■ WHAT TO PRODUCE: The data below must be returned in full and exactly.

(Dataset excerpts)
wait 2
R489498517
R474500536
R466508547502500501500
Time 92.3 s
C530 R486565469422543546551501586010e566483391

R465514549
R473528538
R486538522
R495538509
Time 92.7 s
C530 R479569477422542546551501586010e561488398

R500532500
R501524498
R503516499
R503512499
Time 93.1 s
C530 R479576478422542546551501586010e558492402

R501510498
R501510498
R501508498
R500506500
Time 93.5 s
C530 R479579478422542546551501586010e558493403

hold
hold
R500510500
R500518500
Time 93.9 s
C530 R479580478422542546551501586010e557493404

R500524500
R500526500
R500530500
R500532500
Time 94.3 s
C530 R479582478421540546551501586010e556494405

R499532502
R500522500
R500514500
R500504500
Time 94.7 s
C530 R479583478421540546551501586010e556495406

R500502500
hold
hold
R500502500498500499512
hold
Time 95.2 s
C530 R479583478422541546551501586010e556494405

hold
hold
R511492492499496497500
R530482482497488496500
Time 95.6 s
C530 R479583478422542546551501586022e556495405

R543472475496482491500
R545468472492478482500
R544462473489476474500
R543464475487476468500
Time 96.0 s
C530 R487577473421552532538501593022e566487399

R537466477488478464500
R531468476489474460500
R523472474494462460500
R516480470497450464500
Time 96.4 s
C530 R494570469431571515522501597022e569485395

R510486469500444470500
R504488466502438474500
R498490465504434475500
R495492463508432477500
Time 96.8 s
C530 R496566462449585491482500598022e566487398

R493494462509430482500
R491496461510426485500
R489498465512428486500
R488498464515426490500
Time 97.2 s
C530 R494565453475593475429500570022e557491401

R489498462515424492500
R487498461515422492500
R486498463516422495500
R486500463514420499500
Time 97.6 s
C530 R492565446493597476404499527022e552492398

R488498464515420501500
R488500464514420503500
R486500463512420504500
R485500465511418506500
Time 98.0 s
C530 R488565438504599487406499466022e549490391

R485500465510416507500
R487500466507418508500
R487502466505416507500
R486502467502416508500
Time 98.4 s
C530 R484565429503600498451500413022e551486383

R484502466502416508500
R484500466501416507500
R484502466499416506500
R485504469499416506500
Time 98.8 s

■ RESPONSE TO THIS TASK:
wait 2
R489498517
R474500536
R466508547502500501500
Time 92.3 s
C530 R486565469422543546551501586010e566483391

R465514549
R473528538
R486538522
R495538509
Time 92.7 s
C530 R479569477422542546551501586010e561488398

R500532500
R501524498
R503516499
R503512499
Time 93.1 s
C530 R479576478422542546551501586010e558492402

R501510498
R501510498
R501508498
R500506500
Time 93.5 s
C530 R479579478422542546551501586010e558493403

hold
hold
R500510500
R500518500
Time 93.9 s
C530 R479580478422542546551501586010e557493404

R500524500
R500526500
R500530500
R500532500
Time 94.3 s
C530 R479582478421540546551501586010e556494405

R499532502
R500522500
R500514500
R500504500
Time 94.7 s
C530 R479583478421540546551501586010e556495406

R500502500
hold
hold
R500502500498500499512
hold
Time 95.2 s
C530 R479583478422541546551501586010e556494405

hold
hold
R511492492499496497500
R530482482497488496500
Time 95.6 s
C530 R479583478422542546551501586022e556495405

R543472475496482491500
R545468472492478482500
R544462473489476474500
R543464475487476468500
Time 96.0 s
C530 R487577473421552532538501593022e566487399

R537466477488478464500
R531468476489474460500
R523472474494462460500
R516480470497450464500
Time 96.4 s
C530 R494570469431571515522501597022e569485395

R510486469500444470500
R504488466502438474500
R498490465504434475500
R495492463508432477500
Time 96.8 s
C530 R496566462449585491482500598022e566487398

R493494462509430482500
R491496461510426485500
R489498465512428486500
R488498464515426490500
Time 97.2 s
C530 R494565453475593475429500570022e557491401

R489498462515424492500
R487498461515422492500
R486498463516422495500
R486500463514420499500
Time 97.6 s
C530 R492565446493597476404499527022e552492398

R488498464515420501500
R488500464514420503500
R486500463512420504500
R485500465511418506500
Time 98.0 s
C530 R488565438504599487406499466022e549490391

R485500465510416507500
R487500466507418508500
R487502466505416507500
R486502467502416508500
Time 98.4 s
C530 R484565429503600498451500413022e551486383

R484502466502416508500
R484500466501416507500
R484502466499416506500
R485504469499416506500
Time 98.8 s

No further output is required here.